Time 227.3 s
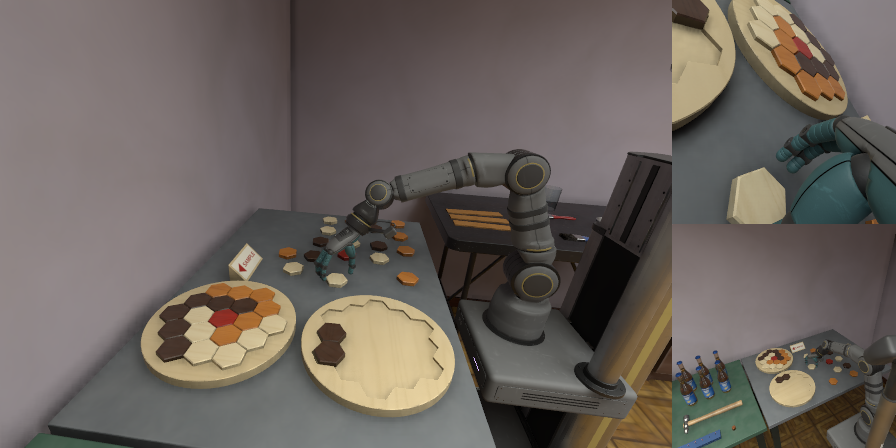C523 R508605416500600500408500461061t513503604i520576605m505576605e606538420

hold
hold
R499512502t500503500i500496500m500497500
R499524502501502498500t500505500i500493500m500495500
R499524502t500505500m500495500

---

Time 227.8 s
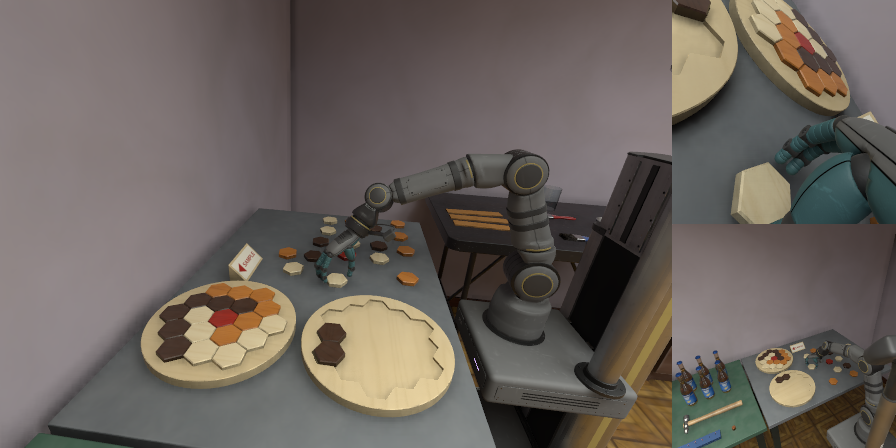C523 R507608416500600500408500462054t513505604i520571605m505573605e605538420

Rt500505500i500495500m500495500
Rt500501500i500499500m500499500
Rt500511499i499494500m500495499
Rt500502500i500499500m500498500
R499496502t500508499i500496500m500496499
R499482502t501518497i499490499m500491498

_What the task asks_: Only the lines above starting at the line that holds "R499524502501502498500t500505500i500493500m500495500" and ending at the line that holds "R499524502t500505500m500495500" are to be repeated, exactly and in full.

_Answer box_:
R499524502501502498500t500505500i500493500m500495500
R499524502t500505500m500495500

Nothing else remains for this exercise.